The new ID requirements, in the view of one resident, are no more burdensome than those needed to write checks in retail stores.
"You ought to have to show who you are, " said Bob Harsh, a Prairie Village business owner. "It's reasonable to want to have an idea of who you are dealing with."
"We're all for it," Newby said.
The change would be easier and less confusing than spreading the rules over two years, he said, because both the ID and proof of citizenship requirements would become effective before the 2012 presidential election.
"Voters know the changes are coming, but there will be some confusion about what's happening now and what's happening next year," he said. "It would be far easier to get it all over at once."
State Rep. Ann Mah, D-Topeka, the highest ranking Democrat on the Kansas House Election Committee and one of the most vocal critics of the proof of citizenship requirement, said moving the requirement six months earlier is unnecessary.
"Despite 41 suspected incidents of voter fraud that the secretary provided when we asked, we can't find records of any prosecution or a single instance of an illegal (alien) trying to vote," Mah said.
New Kansas voters should have little trouble coming up with documents that meet the proof requirements, said Curtis, the secretary of state’s communications chief. U.S. passports will suffice, she said. Some 435,000 passports have been issued to Kansas applicants since 2007, according to the U.S. State Department.
Drivers licenses from states that certify the U.S. citizenship of motorists also will work. Kansas is not yet one of the states, but officials are working to integrate the needed technology, as required by a state law passed in 2007, said
Jeannine Koranda, the
Kansas Department of Revenue’s press secretary.

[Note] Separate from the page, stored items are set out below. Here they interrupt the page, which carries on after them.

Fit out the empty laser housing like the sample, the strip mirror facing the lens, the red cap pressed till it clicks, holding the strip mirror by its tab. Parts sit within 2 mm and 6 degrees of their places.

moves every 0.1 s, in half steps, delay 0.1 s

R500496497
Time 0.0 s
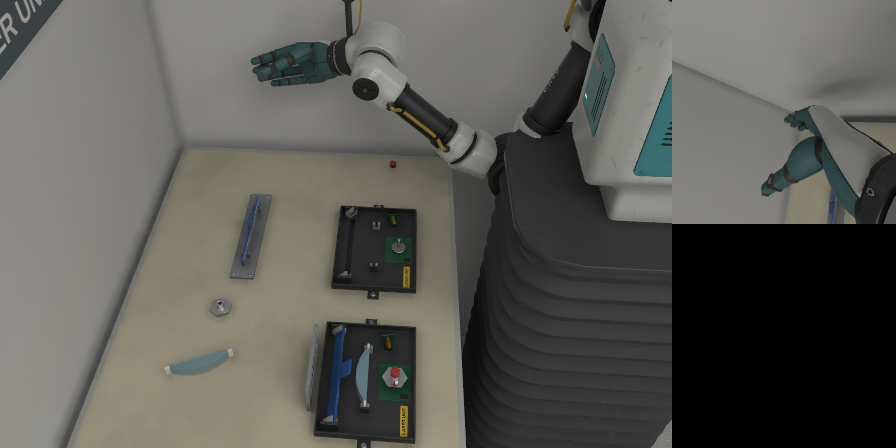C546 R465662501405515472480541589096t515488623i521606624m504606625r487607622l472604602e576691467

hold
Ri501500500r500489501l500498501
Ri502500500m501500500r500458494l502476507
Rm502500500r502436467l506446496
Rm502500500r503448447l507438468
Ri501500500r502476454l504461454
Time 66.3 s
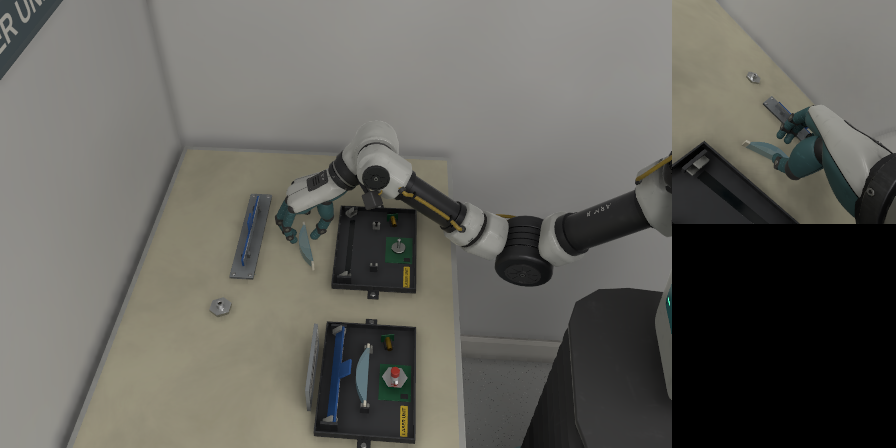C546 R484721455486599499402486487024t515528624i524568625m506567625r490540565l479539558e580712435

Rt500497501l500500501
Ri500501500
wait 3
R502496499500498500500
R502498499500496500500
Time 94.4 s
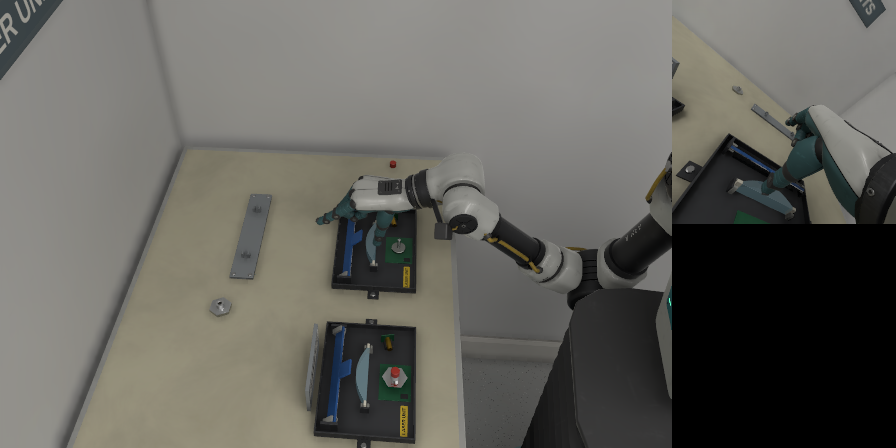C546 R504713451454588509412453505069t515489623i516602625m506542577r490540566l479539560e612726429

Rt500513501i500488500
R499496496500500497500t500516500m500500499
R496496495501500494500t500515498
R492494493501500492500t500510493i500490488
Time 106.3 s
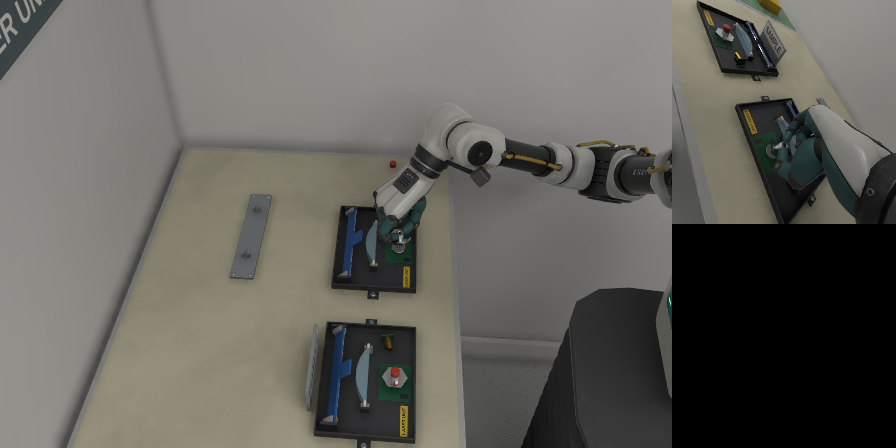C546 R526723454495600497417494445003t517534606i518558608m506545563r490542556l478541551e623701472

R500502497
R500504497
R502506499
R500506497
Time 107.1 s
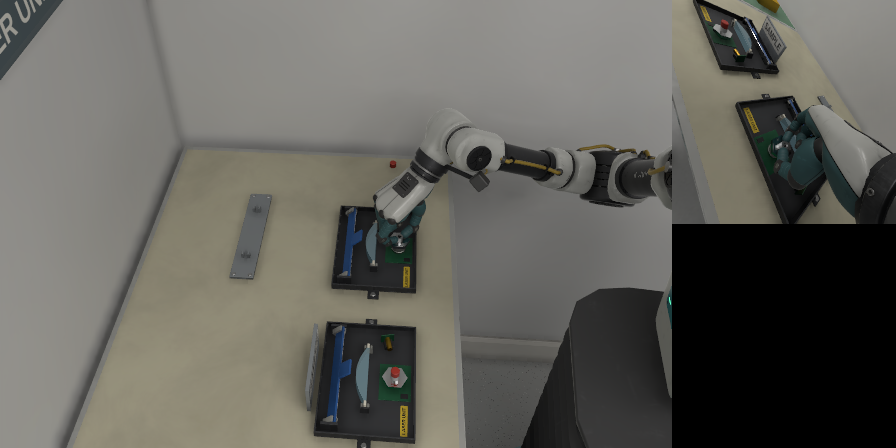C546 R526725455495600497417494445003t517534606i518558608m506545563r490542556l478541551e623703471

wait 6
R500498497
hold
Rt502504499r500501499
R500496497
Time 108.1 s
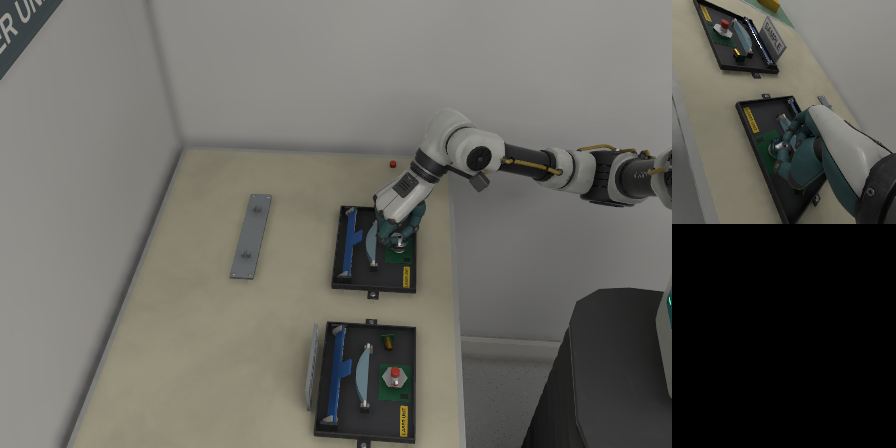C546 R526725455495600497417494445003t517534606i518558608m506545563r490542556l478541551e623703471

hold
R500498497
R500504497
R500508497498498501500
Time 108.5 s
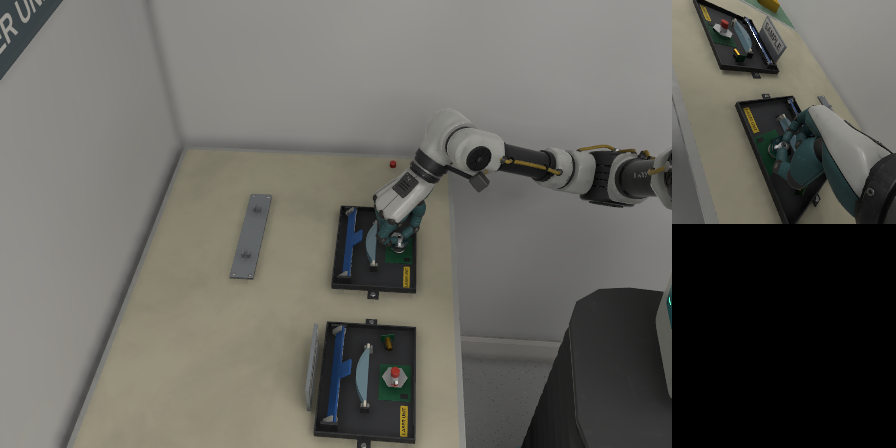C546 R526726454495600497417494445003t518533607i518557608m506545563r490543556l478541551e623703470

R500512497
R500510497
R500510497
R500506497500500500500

“We’re confident we could meet the June deadline,” that Kobach proposed, Koranda said.
In addition, about a dozen different forms of ID, including birth certificates, adoption papers, military and government IDs, would be accepted as sufficient proof. All are listed on a Kansas government website, said state Rep. John Rubin, R-Overland Park, who in 2011 led the floor debate that secured the requirement’s passage.
“The law goes out of its way to make sure the process for qualifying to vote is extremely broad,” he said.

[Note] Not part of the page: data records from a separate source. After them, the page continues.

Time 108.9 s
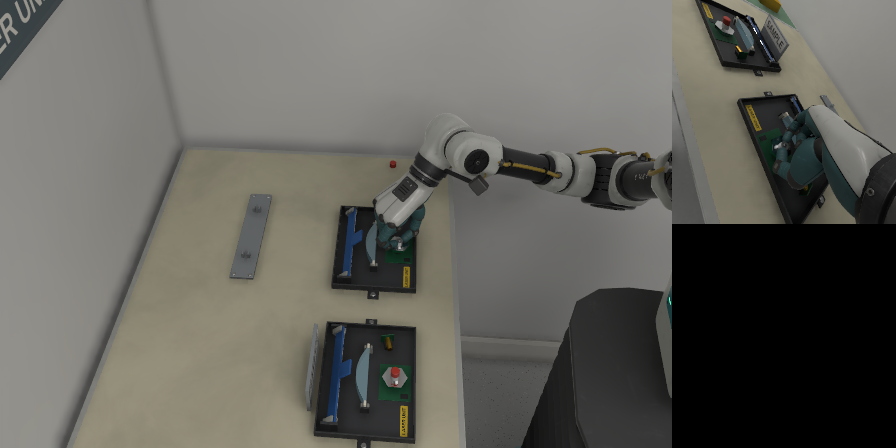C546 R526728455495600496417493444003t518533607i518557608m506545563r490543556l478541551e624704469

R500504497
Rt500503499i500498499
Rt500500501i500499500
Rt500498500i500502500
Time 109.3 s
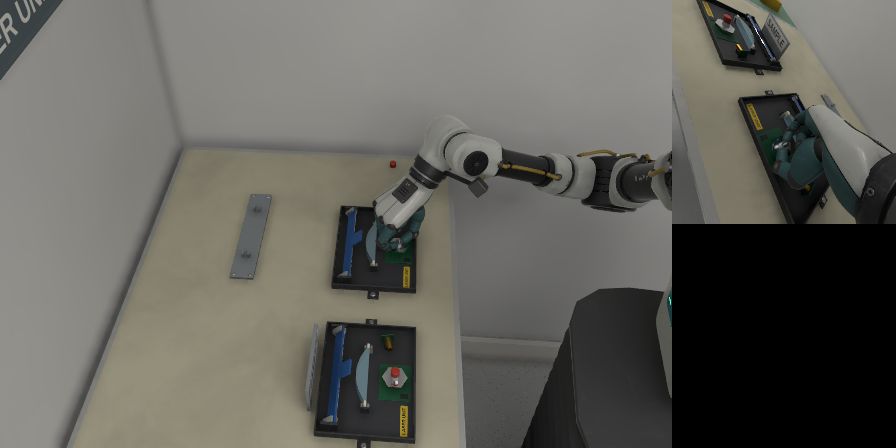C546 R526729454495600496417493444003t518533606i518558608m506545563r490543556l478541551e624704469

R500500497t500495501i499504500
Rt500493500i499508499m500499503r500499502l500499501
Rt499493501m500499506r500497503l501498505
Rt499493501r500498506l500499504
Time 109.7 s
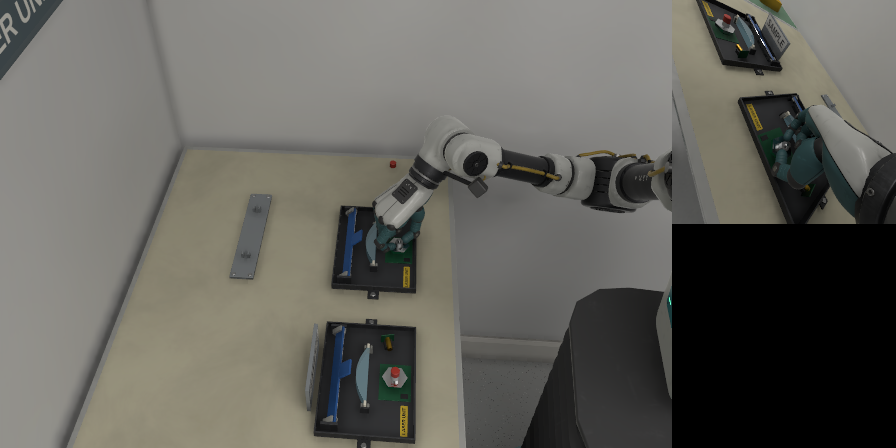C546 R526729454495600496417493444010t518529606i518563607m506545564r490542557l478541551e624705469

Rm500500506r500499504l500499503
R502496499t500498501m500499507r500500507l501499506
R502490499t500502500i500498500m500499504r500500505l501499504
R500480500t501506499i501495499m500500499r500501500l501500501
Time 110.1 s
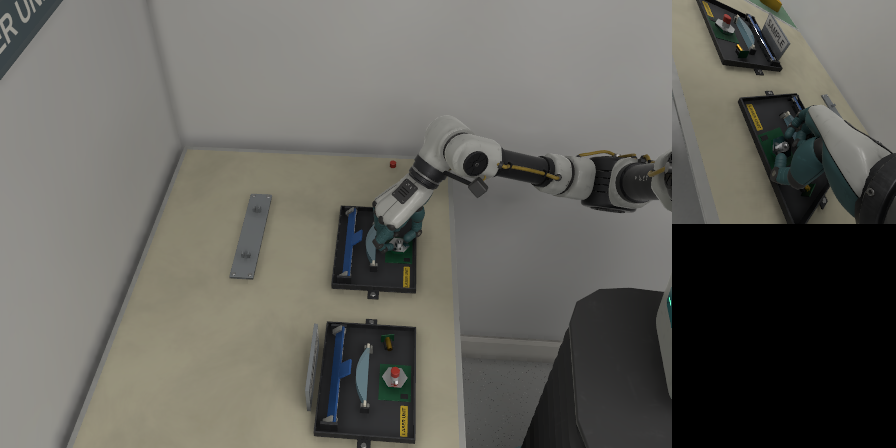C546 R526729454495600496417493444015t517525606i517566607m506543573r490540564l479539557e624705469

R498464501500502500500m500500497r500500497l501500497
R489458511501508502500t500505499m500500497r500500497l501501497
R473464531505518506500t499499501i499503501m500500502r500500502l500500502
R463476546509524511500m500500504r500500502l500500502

But what about voters such as Cooper in Tennessee, who become caught in paperwork tangles?
“Passports, birth certificates and many other similar documents should work in most cases,” said Gail Goeke, an immigration attorney with the McCrummen Immigration Law Group LLC in Kansas City.
“But the added difficulty of providing those documents would fall harder on older people or people with limited incomes,” Goeke said.
If you’re a single parent holding down a job, it can be hard to take time off” to navigate the system and find copies of needed documents, she said.
Most states simply ask registering voters if they are U.S. citizens, “and a few make you swear to it in signed documents,” said Sheela Murthy, founder of Murthy Law, a Maryland firm that specializes in immigration work.
“As a lawyer who believes in the process of law, I don’t think it’s terrible to ask someone for proof of something they’ve just signed,” Murthy said.